- Film poster
- Directed by: Richard Thorpe
- Written by: Maurice Zimm adaptation Joe Breen Jr. Samuel James Larsen
- Based on: Parable of the Prodigal Son in Luke 15:11-32 of the Bible (uncredited)
- Produced by: Charles Schnee
- Starring: Lana Turner Edmund Purdom James Mitchell Louis Calhern Joseph Wiseman
- Cinematography: Joseph Ruttenberg
- Edited by: Harold F. Kress
- Music by: Bronislau Kaper
- Production company: MGM
- Distributed by: MGM
- Release date: May 6, 1955;
- Running time: 112 minutes
- Country: United States
- Language: English
- Budget: $2,783,000
- Box office: $4,143,000

= The Prodigal =

1955 film

The Prodigal is a 1955 Eastmancolor biblical epic CinemaScope film made by MGM starring Lana Turner and Edmund Purdom. It was based on the New Testament parable about a selfish son who leaves his family to pursue a life of pleasure. The film also features James Mitchell, Louis Calhern, Joseph Wiseman, Cecil Kellaway, Audrey Dalton, and Walter Hampden. Dancer Taina Elg made her film debut in The Prodigal.

==Plot==
In the times before Christianity, only a few people believed in one God. Most people believed in many gods. It was mainly the believers in Jehovah who stood against a multitude of some 65,000 strange and different gods. Of these, two of the most notorious were Baal and Astarte, the male and the female. Gods of the flesh, not of the soul. They were supposed to renew the fertility of the earth every year. In exchange, they demanded of their believers the sacrifice of money, jewelry and human life. Out of these times comes our story, based upon the Parable of the Prodigal Son as told in Luke, Chapter 15.

The story is loosely based on Jesus Christ's parable of the prodigal son, from the Gospel According to Luke 15:11-32, although considerable liberties are taken with the source material, chief among them being the addition of a female lead in the form of the high priestess of Astarte, Samarra.

Micah, a young Hebrew farm boy, sees Samarra and says he will have her. He demands that his father give him his inheritance and journeys to the city of Damascus. There Samarra seduces him into losing his inheritance and betraying his religious faith. Enduring a number of difficulties, Micah finally realizes where he belongs and returns home to his father, who forgives Micah all of his sins and orders a lavish celebration of his return.

==Cast==
- Lana Turner as Samarra
- Edmund Purdom as Micah
- Louis Calhern as Nahreeb
- Audrey Dalton as Ruth
- James Mitchell as Asham
- Neville Brand as Rhakim
- Walter Hampden as Eli
- Taina Elg as Elissa
- Francis L. Sullivan as Bosra
- Joseph Wiseman as Carmish
- Sandy Descher as Yasmin
- John Dehner as Joram
- George Sawaya as Kavak
- Cecil Kellaway as the Governor
- Gordon Richards as Nahreeb's Scribe

==Production==
In the 1950s films with Biblical themes were very popular. Two friends, Sam Larson and Joseph Breen Jr., became interested in the cinematic possibilities of the famous parable. Larson had muscular dystrophy and thought the story had resonance to the problems of young people today; he was also interested in the setting of Damascus and Joppa in 70 BC, which had been seen on screen rarely. Larson and Breen wrote a 60-page treatment. They took it to Dore Schary, head of production at MGM, who was interested. He assigned Charles Schnee to produce and Maurice Zimm to write a script.
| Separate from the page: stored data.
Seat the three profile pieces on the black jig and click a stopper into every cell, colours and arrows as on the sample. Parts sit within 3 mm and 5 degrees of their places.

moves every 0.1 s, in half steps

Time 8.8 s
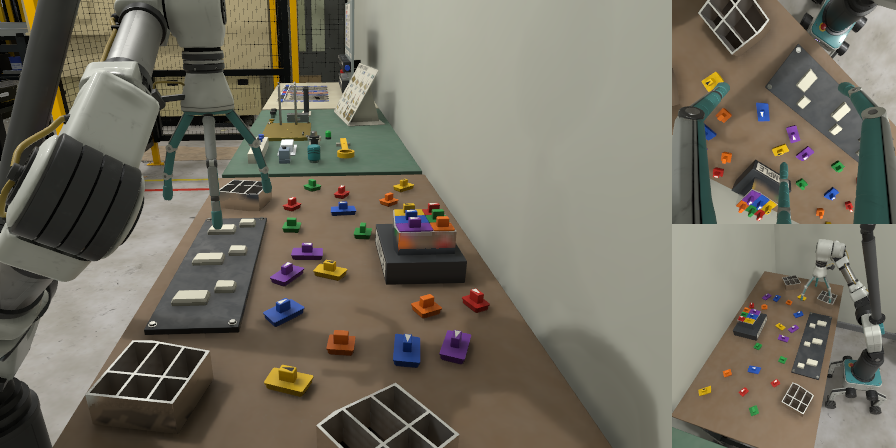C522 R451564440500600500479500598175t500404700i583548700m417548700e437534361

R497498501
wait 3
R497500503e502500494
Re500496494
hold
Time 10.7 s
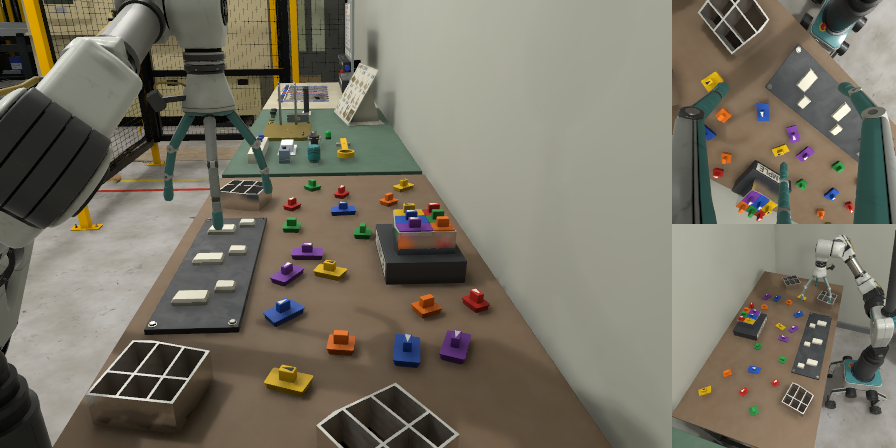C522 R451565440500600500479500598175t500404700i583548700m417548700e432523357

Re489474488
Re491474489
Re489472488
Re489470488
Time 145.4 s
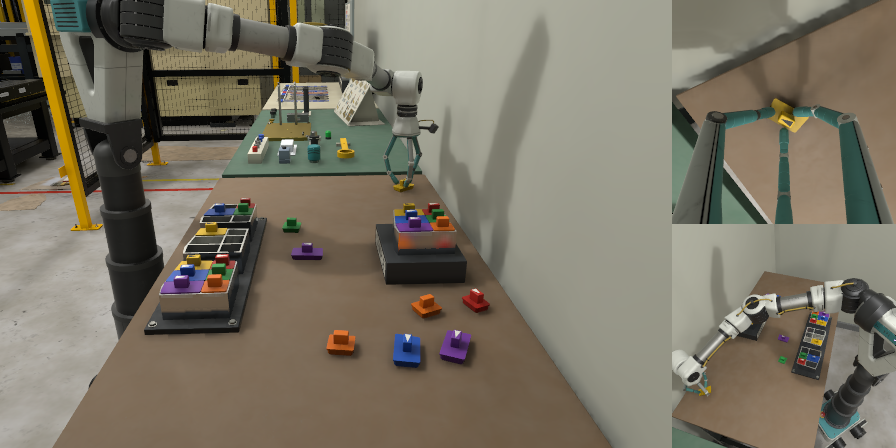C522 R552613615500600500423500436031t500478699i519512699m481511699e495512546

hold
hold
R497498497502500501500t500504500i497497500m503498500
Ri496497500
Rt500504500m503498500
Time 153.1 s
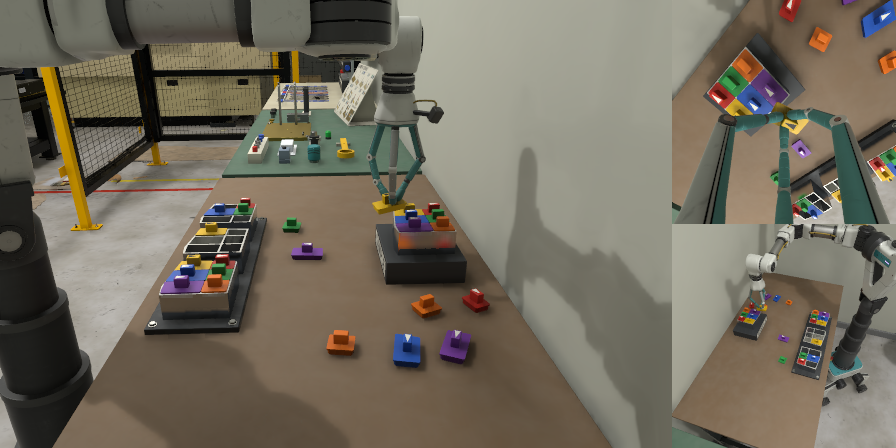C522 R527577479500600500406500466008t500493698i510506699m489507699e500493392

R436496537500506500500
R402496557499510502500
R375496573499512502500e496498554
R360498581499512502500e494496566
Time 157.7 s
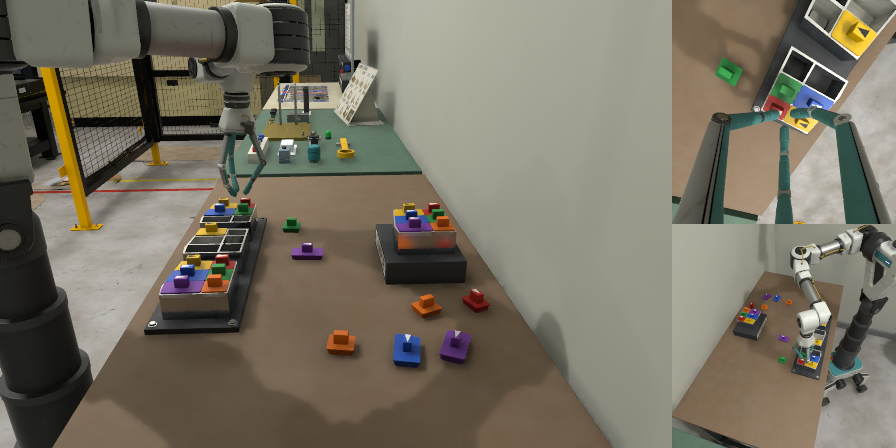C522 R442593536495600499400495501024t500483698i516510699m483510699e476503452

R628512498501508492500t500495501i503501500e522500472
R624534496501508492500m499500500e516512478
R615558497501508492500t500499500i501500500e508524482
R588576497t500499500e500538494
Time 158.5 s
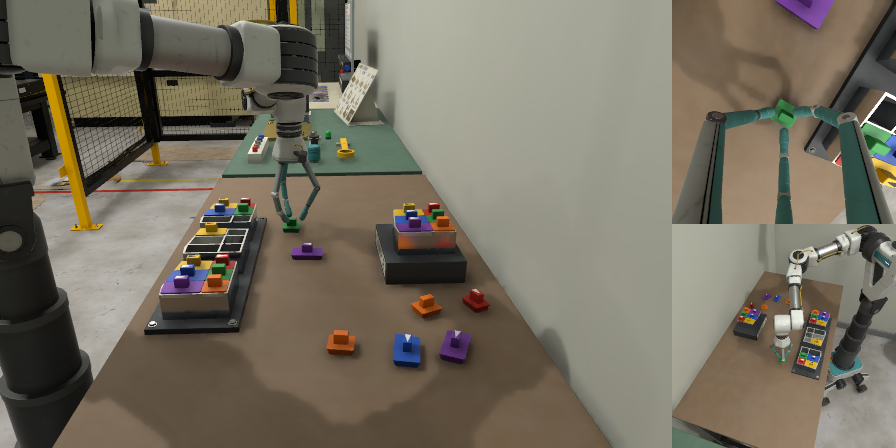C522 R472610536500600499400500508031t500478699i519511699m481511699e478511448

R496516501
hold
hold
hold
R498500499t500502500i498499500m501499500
The film was originally to star Edmund Purdom, Ava Gardner and Vittorio Gassman. Maurice Zimm's script was based on the original parable but was technically an original work. It was set in Syria and Palestine in 79 BC. Eventually Gardner and Grassman dropped out.

Dore Schary later said he "hustled Lana Turner into playing it" and "the sorry fact is I liked the script. I thought it would draw an audience. What I forgot was that C.B. De Mille had an exclusive on the Bible. Poor Lana swayed her way through the film but it was a hopeless task. The script was lifeless."

Schary says after two weeks filming "I saw we were in quicksand" and asked the MGM production office to calculate the cost if the studio abandoned the film. Since the sets had been built, costumes designed and contracts signed (over $200,000 was spent on costumes) the studio would have incurred a loss of $1.2 million. Schary decided to finish the picture on an accelerated schedule instead "and hoped that we wouldn't fare too badly".

==Reception==
According to MGM records the film earned $2,153,000 in the US and Canada and $1,990,000 elsewhere, resulting in a loss of $771,000.

Dore Schary later called the film "the biggest and most embarrassing failure" and "the worst film I ever supported" in his time at MGM.

The Prodigal was satirized in Mad #26 (November 1955) as The Prodigious.